Security

Penyedia Layanan Radiologi SimonMed Konfirmasi Kebocoran Data 1,2 Juta Pasien

Insiden siber Januari lalu membuka akses tidak sah selama tiga minggu, diduga dilakukan oleh geng ransomware Medusa

Oktober 2025 — Penyedia layanan radiologi asal AS, SimonMed Imaging, resmi mengumumkan bahwa lebih dari 1,2 juta pasien terdampak akibat pelanggaran data (data breach) yang terjadi antara 21 Januari hingga 5 Februari 2025.

Perusahaan yang mengoperasikan sekitar 170 pusat medis di 11 negara bagian AS ini menyediakan layanan seperti MRI, CT scan, X-ray, ultrasound, mamografi, dan kedokteran nuklir, dengan pendapatan tahunan melebihi USD 500 juta.

Akses Tidak Sah Selama Tiga Minggu

Dalam pemberitahuan kepada otoritas, SimonMed menjelaskan bahwa peretas berhasil mengakses jaringan internal perusahaan selama hampir tiga minggu.
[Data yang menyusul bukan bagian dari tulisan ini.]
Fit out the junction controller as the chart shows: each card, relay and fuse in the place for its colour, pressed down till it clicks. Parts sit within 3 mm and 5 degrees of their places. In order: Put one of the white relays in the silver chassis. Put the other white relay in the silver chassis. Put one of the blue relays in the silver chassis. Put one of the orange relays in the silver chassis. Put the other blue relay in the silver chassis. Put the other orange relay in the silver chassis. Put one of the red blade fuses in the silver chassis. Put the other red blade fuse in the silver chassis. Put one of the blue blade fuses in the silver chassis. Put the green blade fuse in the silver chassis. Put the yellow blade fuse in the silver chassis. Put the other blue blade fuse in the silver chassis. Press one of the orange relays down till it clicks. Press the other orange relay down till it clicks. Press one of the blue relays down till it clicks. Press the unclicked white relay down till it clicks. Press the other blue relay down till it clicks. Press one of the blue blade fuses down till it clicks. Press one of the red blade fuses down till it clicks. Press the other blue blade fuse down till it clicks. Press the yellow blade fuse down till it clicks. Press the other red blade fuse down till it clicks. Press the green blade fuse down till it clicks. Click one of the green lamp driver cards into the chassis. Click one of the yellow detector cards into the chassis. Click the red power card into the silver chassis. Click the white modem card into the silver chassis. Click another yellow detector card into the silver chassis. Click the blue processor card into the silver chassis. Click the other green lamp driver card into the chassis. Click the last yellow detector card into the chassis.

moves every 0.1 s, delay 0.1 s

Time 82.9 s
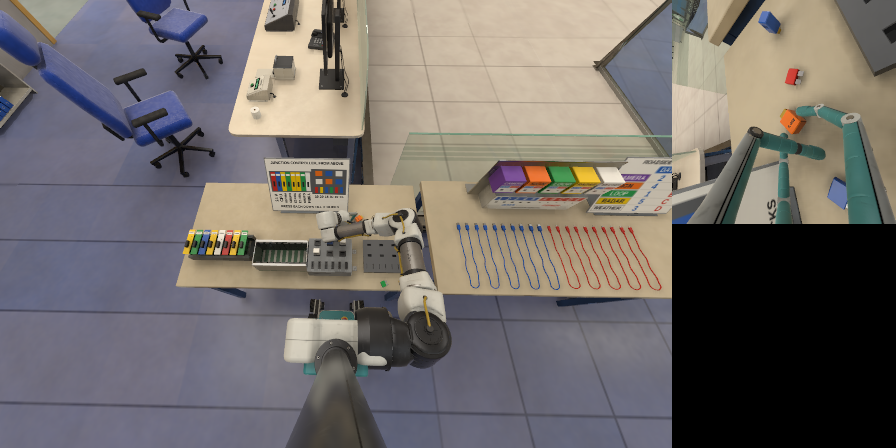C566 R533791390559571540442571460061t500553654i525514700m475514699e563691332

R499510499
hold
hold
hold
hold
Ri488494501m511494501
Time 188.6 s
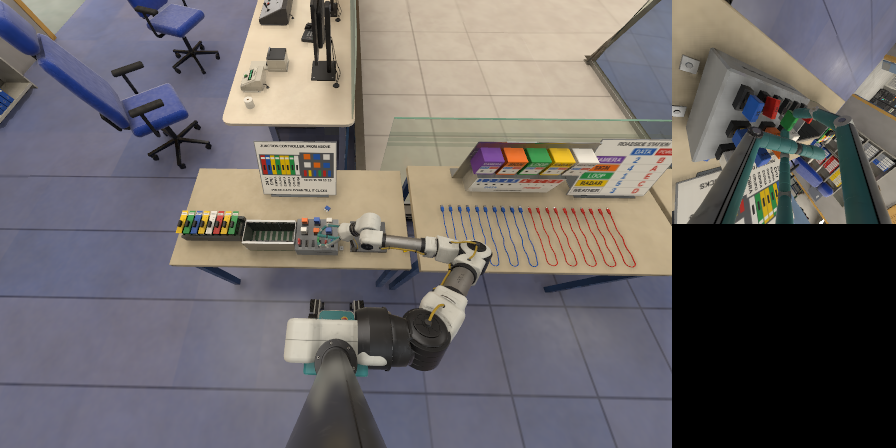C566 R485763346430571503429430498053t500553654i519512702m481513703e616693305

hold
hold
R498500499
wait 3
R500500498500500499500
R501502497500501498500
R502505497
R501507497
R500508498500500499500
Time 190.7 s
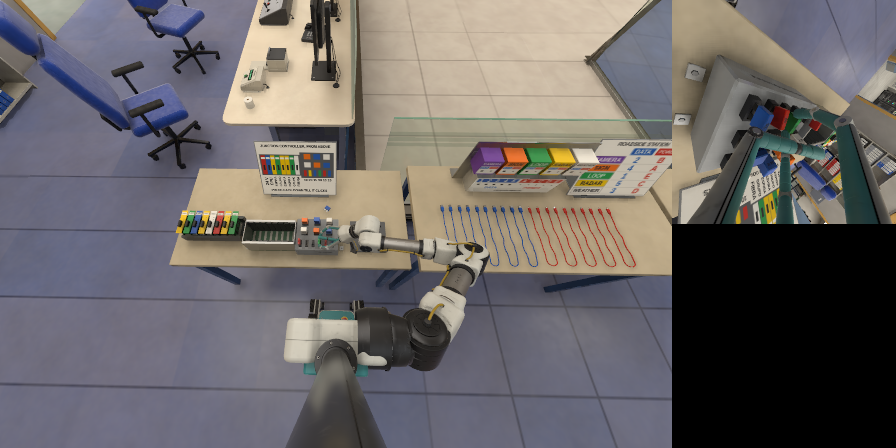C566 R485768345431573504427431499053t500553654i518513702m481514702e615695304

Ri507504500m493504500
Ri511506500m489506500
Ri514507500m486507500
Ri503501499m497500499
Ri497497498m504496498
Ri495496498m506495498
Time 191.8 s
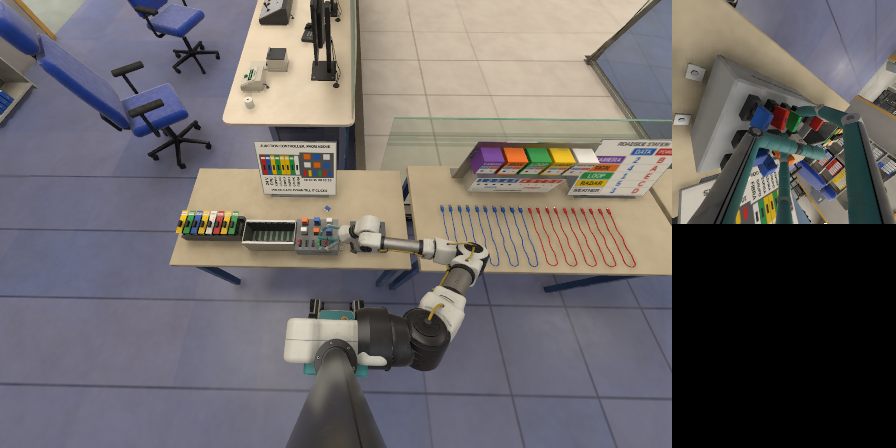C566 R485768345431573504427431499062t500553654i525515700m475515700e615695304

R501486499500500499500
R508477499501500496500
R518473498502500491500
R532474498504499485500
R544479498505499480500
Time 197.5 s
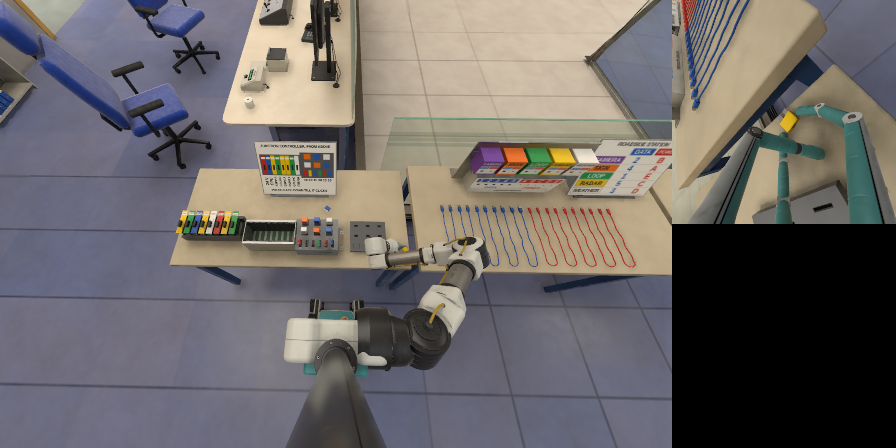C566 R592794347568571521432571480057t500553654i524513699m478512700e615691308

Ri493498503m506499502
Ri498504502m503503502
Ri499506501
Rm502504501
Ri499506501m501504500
Insiden pertama kali diketahui pada 27 Januari, ketika salah satu vendor melaporkan gangguan keamanan pada sistem mereka.
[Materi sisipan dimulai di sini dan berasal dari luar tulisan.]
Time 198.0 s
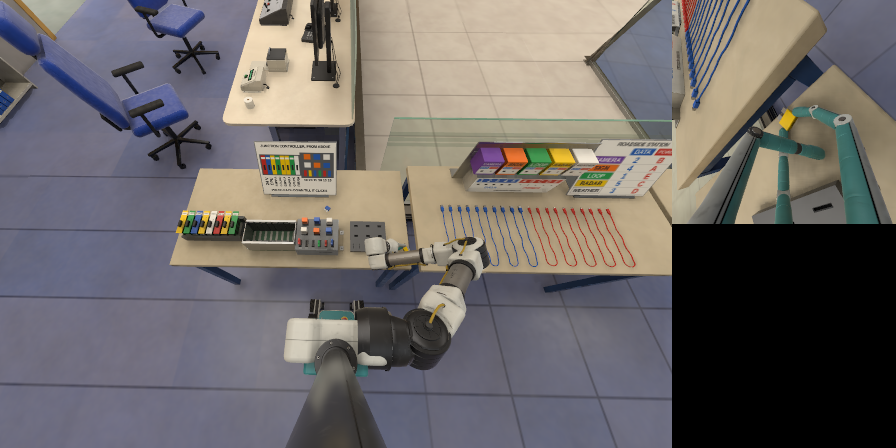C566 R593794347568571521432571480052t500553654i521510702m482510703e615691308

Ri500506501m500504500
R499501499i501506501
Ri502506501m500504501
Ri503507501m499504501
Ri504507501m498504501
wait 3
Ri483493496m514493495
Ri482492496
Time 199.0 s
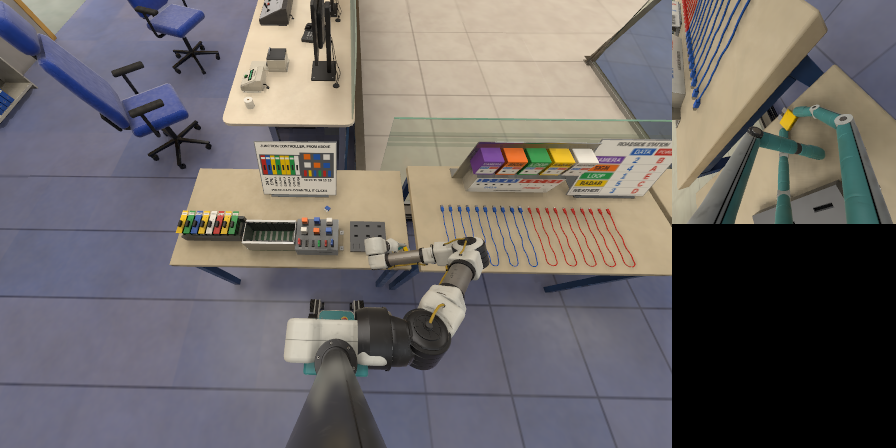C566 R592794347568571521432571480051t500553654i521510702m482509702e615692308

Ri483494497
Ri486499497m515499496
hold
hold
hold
Sehari kemudian, SimonMed mengonfirmasi adanya aktivitas mencurigakan pada jaringan internal, dan segera mengambil langkah mitigasi, termasuk:

  • Reset seluruh kata sandi dan penerapan multi-factor authentication (MFA),
  • Pemasangan Endpoint Detection and Response (EDR),
  • Pemutusan akses langsung pihak ketiga ke sistem internal,
  • Pembatasan lalu lintas jaringan hanya untuk koneksi tepercaya.

SimonMed juga telah melibatkan aparat penegak hukum serta konsultan keamanan siber dan privasi data untuk investigasi lebih lanjut.
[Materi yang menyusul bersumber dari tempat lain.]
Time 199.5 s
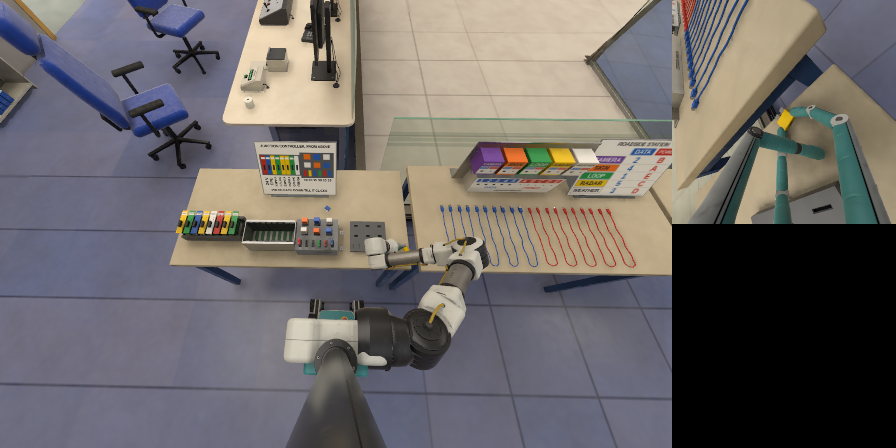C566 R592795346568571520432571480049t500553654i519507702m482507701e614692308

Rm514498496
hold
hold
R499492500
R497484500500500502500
“Kami segera mengambil tindakan untuk menahan situasi begitu menemukan adanya serangan kriminal terhadap sistem kami,” ujar pihak SimonMed dalam pernyataan resminya.

Perusahaan belum mengungkap secara rinci jenis data yang dicuri, namun data pasien medis biasanya mencakup nama lengkap, hasil pemeriksaan radiologi, data identifikasi, dan informasi pembayaran. Hingga 10 Oktober, SimonMed menegaskan belum ditemukan bukti penyalahgunaan data tersebut.

Sebagai bentuk perlindungan, perusahaan menawarkan layanan pemantauan identitas gratis melalui Experian bagi para korban.

Geng Ransomware Medusa Klaim Bertanggung Jawab

Kelompok Medusa ransomware mengaku bertanggung jawab atas serangan ini pada 7 Februari, dengan mengklaim telah mencuri 212 GB data dari server SimonMed.

Sebagian data seperti hasil scan medis, laporan pasien, dan dokumen keuangan bocor di situs pemerasan mereka sebagai bukti serangan. Geng tersebut menuntut tebusan USD 1 juta, atau USD 10.000 per hari untuk menunda publikasi data.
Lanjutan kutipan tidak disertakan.